Fair enough, but I remember coming to the conclusion that in many cases this would not be a no-op (it’s been quite a while since I’ve looked at it carefully, so maybe I don’t know what I’m talking about).

I don’t ever remember a time when there weren’t problems with this though, at what point did it get broken?

Even if true, this does not make a Base.unsafe_reinterpret obsolete. Alone the fact that
y? reinterpret(some_T, x): something::Array{some_T} is now type-unstable makes it necessary to sometimes really reinterpret memory regions, not julia objects. And the old reinterpret code is perfectly fine for this job, and so much better than unsafe_wrap hacks that will break on first contact with arrays that have nonzero offset.

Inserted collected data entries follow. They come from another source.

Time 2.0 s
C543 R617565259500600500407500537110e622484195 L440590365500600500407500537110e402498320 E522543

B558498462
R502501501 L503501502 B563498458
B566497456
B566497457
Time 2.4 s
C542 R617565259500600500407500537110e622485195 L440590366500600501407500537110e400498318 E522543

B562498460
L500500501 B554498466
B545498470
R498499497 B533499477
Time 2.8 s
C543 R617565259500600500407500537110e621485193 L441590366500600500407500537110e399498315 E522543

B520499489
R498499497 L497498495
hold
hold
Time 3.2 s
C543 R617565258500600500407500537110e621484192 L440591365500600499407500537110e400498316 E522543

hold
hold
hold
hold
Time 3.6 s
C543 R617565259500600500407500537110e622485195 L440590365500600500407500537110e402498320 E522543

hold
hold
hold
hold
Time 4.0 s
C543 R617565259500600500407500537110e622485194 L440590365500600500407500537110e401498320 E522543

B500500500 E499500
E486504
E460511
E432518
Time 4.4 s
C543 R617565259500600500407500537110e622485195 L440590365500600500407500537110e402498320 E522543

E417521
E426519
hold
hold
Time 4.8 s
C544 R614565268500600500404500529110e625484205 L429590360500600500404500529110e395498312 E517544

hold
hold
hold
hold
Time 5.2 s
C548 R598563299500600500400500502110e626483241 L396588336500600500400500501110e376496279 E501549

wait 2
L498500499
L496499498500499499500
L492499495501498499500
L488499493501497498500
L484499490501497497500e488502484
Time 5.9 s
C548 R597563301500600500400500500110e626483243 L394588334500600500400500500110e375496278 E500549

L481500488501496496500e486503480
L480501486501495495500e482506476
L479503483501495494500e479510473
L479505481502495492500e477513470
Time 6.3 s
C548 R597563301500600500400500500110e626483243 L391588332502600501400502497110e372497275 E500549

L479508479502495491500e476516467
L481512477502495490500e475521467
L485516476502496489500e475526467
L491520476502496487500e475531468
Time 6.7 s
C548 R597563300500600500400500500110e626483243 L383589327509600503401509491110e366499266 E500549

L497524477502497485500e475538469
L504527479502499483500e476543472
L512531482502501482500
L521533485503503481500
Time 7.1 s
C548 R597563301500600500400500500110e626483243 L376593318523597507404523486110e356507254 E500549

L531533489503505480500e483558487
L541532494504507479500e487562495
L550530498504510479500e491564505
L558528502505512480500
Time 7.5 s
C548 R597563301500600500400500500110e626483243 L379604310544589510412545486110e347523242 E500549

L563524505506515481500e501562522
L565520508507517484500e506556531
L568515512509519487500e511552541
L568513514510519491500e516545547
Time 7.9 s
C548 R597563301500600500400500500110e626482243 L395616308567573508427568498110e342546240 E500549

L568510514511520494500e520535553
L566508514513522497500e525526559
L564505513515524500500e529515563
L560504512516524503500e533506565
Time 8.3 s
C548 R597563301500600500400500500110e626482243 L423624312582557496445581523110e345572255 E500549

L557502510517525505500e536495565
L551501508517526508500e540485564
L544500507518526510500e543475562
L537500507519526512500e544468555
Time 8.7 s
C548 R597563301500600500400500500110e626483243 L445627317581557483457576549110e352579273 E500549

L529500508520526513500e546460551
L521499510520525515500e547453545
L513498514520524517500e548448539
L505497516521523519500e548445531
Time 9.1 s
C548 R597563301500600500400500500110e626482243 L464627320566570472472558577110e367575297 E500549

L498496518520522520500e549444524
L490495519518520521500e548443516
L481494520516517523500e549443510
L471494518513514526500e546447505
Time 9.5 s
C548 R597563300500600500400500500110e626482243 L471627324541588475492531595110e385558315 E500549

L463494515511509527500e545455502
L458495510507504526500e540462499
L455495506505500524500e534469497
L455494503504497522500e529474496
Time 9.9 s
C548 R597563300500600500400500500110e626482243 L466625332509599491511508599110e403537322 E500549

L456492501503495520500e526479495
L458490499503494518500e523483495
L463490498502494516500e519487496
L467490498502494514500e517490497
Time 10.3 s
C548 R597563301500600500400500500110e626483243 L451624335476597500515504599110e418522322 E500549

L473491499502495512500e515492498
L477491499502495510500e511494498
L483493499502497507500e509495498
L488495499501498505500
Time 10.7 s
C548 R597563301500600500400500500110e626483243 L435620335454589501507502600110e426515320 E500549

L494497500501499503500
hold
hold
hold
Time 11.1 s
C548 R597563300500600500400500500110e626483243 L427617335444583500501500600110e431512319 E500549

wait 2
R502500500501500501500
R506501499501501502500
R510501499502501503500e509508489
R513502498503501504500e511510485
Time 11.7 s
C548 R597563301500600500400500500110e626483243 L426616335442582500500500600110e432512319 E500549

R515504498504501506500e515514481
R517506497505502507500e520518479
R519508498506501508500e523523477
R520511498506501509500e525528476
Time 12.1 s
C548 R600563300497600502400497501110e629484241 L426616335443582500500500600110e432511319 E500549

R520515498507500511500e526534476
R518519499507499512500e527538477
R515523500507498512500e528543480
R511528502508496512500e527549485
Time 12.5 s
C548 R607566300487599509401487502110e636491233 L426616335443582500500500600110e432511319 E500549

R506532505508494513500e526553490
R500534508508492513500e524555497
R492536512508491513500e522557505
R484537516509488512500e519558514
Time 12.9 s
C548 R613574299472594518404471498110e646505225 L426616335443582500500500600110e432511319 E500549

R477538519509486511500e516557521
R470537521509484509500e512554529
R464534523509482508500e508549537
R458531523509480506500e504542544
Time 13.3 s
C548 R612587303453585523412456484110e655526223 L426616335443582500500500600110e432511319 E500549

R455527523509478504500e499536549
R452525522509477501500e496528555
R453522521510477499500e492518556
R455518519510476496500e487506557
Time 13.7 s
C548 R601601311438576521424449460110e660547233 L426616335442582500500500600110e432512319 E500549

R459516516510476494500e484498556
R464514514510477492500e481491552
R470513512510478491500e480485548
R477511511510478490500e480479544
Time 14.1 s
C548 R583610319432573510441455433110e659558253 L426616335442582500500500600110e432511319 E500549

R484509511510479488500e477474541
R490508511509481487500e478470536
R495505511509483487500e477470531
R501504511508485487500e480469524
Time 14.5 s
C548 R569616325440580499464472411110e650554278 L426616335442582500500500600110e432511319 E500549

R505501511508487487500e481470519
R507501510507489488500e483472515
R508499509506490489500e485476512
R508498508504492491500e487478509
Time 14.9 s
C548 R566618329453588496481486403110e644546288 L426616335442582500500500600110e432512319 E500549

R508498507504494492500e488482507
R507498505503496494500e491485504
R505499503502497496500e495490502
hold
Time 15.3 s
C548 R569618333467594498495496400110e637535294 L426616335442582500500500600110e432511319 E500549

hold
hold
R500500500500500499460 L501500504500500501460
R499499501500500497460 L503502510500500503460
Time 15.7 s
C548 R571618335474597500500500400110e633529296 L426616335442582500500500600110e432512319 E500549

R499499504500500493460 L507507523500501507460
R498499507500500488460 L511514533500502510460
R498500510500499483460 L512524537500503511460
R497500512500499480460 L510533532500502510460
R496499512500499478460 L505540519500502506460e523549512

Having an unsafe_reinterpret that is basically just a safe copy of an unsafe_wraped array does seem like it would be a useful thing. Basically my current workaround of the reinterpret slowness is to do this by default, but also to allow views of unsafe_wraped arrays when it is guaranteed safe.

After you unsafe_wrap an array it is indistinguishable from a “proper” array. That’s what the old reinterpret does. But a one-liner that grabs the pointer and unsafe wraps it is not optimal: In principle you should handle offsets, lock arrays against resizing and possibly handle other array flags. Views of unsafe_wrap arrays are OK by default. Consider:

julia> zz=[];
       for i=1:50_000
       n=rand(1:30)
       A=zeros(UInt32,n*n+1);
       deleteat!(A,1);
       #B=unsafe_wrap(Array,pointer(A),(n,n))
       B=reinterpret(UInt32,A,(n,n))
       push!(zz,B);
       (i%1000 == 0)&& gc()
       end;
julia> all(iszero.(zz))
true

julia> zz=[];
       for i=1:50_000
       n=rand(1:30)
       A=zeros(UInt32,n*n+1);
       deleteat!(A,1);
       B=unsafe_wrap(Array,pointer(A),(n,n))
       #B=reinterpret(UInt32,A,(n,n))
       push!(zz,B);
       (i%1000 == 0)&& gc()
       end;

julia> all(iszero.(zz))
false

edit: So we see that we corrupted memory in the second variant (all on 0.62). Expecting users to handle these subtleties is slightly harsh, imo.

https://github.com/JuliaLang/julia/pull/27213

19 Likes

You are the man! Thank you so much Keno!